A dynamical system is characterized by three major components: phase space, evolution operator(s), and time scale. Discrete dynamical systems, in particular, are governed by difference equations or iterative processes. They may result from discretizing continuous dynamical systems or modeling evolution systems for which the time scale is discrete. Indeed, discrete dynamical systems are prevalent in signal processing, population dynamics, numerical analysis and scientific computation, economics, health sciences, and so forth. Furthermore, investigating the long-term behavior is important in its own right. However, it also helps engineers, scientists, and policy makers to come up with informed decisions.
In this special issue of the journal, Discrete Dynamics in Nature and Society, we focused our attention on the long-term behavior of deterministic dynamical systems for which the underlying phase space is a continuum. Specifically, the contributors investigated special classes of bilinear rational difference equations of order two, first-order systems of bilinear rational difference equations, discrete-time periodic models with bang-bang feedback control, recurrent and discontinuous two-state dynamical systems involving nonnegative bifurcation parameters, and three-step computational family of iterative schemes for solving single-variable nonlinear equations.

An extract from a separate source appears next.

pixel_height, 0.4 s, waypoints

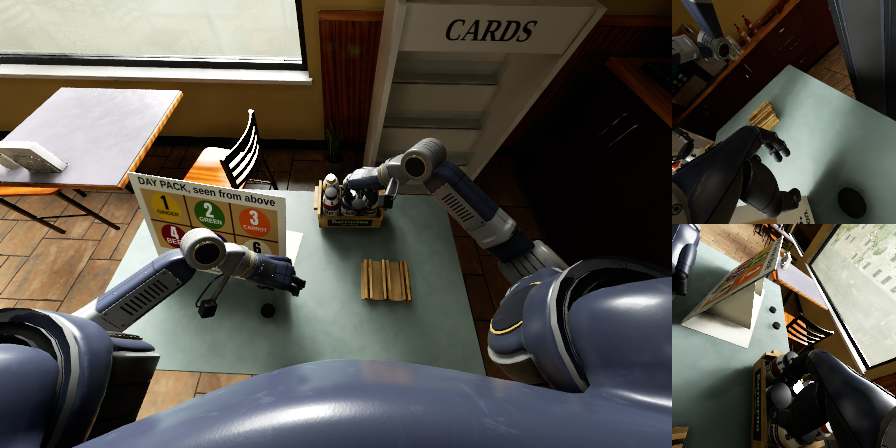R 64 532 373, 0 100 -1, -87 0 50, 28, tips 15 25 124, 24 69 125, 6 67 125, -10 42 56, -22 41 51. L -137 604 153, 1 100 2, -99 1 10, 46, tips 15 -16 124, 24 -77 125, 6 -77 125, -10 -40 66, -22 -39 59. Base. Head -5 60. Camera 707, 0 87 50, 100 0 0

Difference equations are abundant in the field of numerical analysis, particularly iterative techniques for solving linear and nonlinear equations. With that in mind, F. Soleimani et al. presented a novel three-step computational family of iterative schemes for solving single-variable nonlinear equations. This family can be viewed as a generalization of the well-known Jains derivative-free method with optimal order four and the efficiency index 1.587. It is also a collection of eighth-order methods with optimal efficiency index 1.682. In addition, the authors provided the basins of attraction for some methods.
Bifurcation pertains to the change in qualitative behavior of a dynamical system when a change in governing parameters incurred. C. Hou and S. S. Cheng studied a recurrent and discontinuous two-neuron dynamical neural network system involving a nonnegative bifurcation parameter. By elementary but novel arguments, they managed to give a complete analysis on its asymptotic behavior when the parameter varies from 0 to ∞.
Competitive and anticompetitive systems received much attention among researchers in mathematical biology, particularly population dynamics, and other fields. The work of M. Dipippo and M. R. S. Kulenovic fits in this line of research. They investigated three first-order anticompetitive systems of bilinear rational (i.e., fractional linear) difference equations with positive real parameters and nonnegative real conditions. They managed to find the basins of attraction of all attractors of these systems.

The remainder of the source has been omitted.